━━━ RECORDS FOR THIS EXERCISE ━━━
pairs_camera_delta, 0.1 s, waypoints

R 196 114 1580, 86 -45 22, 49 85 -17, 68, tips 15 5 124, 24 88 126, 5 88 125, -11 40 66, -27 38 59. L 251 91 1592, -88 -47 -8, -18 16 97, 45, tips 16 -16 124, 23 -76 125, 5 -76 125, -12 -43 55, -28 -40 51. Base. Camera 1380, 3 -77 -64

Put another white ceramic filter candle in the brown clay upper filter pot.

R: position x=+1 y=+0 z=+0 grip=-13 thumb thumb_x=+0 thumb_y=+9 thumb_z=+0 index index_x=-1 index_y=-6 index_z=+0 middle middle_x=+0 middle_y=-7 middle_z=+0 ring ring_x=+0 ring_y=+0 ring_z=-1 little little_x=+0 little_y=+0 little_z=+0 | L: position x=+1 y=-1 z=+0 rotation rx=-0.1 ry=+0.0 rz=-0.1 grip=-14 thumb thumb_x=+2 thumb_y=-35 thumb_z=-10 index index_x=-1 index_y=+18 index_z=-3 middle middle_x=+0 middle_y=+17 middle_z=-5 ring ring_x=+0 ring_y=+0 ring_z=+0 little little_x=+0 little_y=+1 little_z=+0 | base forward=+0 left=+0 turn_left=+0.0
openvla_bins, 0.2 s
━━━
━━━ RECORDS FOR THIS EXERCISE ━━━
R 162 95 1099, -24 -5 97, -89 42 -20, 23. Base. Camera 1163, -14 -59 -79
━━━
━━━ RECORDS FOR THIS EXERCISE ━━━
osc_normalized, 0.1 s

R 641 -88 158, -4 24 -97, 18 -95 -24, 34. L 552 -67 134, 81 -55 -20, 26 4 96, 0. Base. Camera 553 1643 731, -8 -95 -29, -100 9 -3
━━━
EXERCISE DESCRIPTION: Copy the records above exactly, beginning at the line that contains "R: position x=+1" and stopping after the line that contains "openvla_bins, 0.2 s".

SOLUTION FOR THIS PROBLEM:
R: position x=+1 y=+0 z=+0 grip=-13 thumb thumb_x=+0 thumb_y=+9 thumb_z=+0 index index_x=-1 index_y=-6 index_z=+0 middle middle_x=+0 middle_y=-7 middle_z=+0 ring ring_x=+0 ring_y=+0 ring_z=-1 little little_x=+0 little_y=+0 little_z=+0 | L: position x=+1 y=-1 z=+0 rotation rx=-0.1 ry=+0.0 rz=-0.1 grip=-14 thumb thumb_x=+2 thumb_y=-35 thumb_z=-10 index index_x=-1 index_y=+18 index_z=-3 middle middle_x=+0 middle_y=+17 middle_z=-5 ring ring_x=+0 ring_y=+0 ring_z=+0 little little_x=+0 little_y=+1 little_z=+0 | base forward=+0 left=+0 turn_left=+0.0
openvla_bins, 0.2 s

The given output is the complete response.